I'm in a similar position and I had genetic testing done with 23andme which picked up that I have a copy of the APOE4 gene- this increases my risk by around 3X which was hard to hear. But there is research being done and it seems the link is heart disease- it also increases the risk for that- it is to do with cholesterol levels. I had my levels checked by the GP and they are thankfully OK. But I am trying to help myself by eating more healthy - a mediterranean diet is meant to be good- and exercise. I felt so stressed but it could be worse- could have double copy not one, and my aunt and mum are Ok so far (maternal grandmother had it badly)

So overall maybe focus on what you can do...I also would like a get out plan though, not to pay for years for care and deprive my DC of that money.

floraloctopus · 08/07/2019 16:35

They will still be compelled to look and many country's emergency services will charge for this plus it may well impact everyone on the ship. CCTV footage will also be examined and well, if it doesn't look like an 'accident', which is actually quite hard to simulate

Yes, it's not easy to accidentally fall off a cruise ship. They do have to look and will turn back to search. Still if OP wants to be shark food and inconvenience everybody else in the process who cares about the rest of the passengers and the crew.

Lumene · 08/07/2019 16:41

I understand where you are coming from. Also worth looking at any health measures that may have a preventative or stalling effect (eg healthy diet etc). The book How Not to Die is good on this.

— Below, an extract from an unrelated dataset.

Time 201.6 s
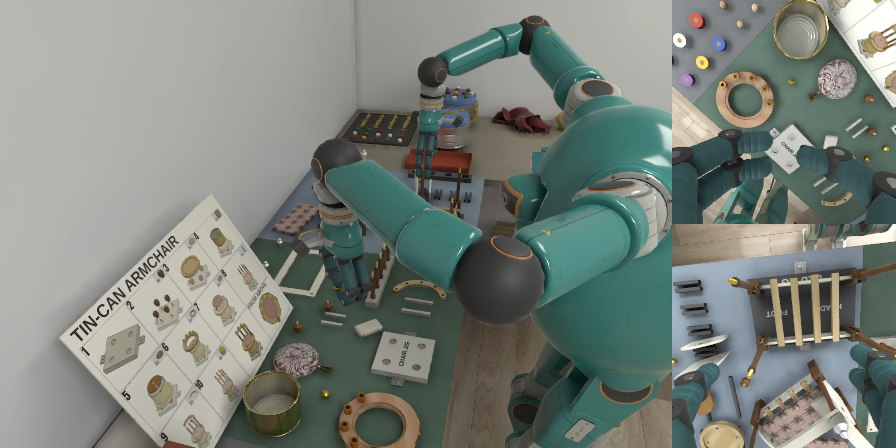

Rickandportly · 08/07/2019 16:45

Working in care I can say hands down that I will be ending my life myself if that time comes.

I love my residents. I care for them with dignity and compassion, but it’s not a life for me.

Haworthia · 08/07/2019 16:51

I’m also counting on Dignitas-style clinics being legal should dementia get me.

My grandmother has had it for the last 8+ years. My mum has made it clear, like you OP, that if it happens to her we need to put her in a home. She nearly had a breakdown trying to keep her mother safe and happy in her own home.

But I don’t think care homes are the answer for me. I would rather end my life than live out years and years with no dignity, just fear and confusion. It’s the longest living death imaginable.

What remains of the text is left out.